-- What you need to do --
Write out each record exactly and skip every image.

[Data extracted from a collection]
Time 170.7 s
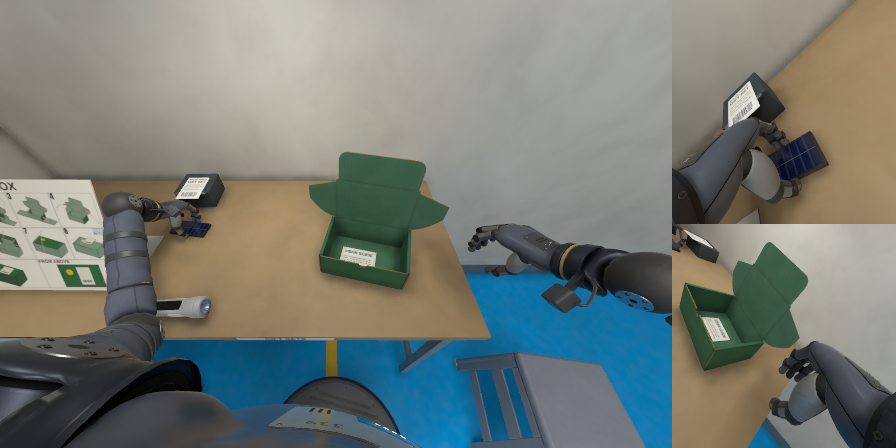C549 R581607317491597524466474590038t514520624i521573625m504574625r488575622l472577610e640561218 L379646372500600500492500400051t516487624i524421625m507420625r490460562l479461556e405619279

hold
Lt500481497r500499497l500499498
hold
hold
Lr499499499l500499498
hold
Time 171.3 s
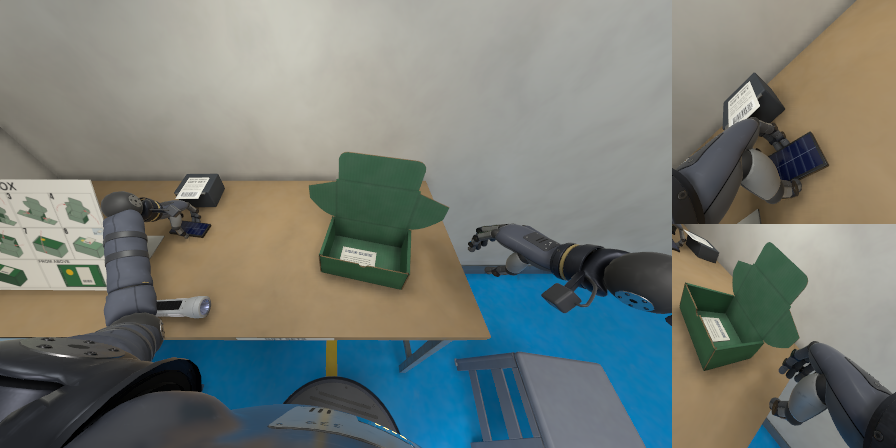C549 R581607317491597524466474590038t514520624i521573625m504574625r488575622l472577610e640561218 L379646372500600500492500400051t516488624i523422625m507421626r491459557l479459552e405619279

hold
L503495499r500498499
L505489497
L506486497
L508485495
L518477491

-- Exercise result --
Time 170.7 s
C549 R581607317491597524466474590038t514520624i521573625m504574625r488575622l472577610e640561218 L379646372500600500492500400051t516487624i524421625m507420625r490460562l479461556e405619279

hold
Lt500481497r500499497l500499498
hold
hold
Lr499499499l500499498
hold
Time 171.3 s
C549 R581607317491597524466474590038t514520624i521573625m504574625r488575622l472577610e640561218 L379646372500600500492500400051t516488624i523422625m507421626r491459557l479459552e405619279

hold
L503495499r500498499
L505489497
L506486497
L508485495
L518477491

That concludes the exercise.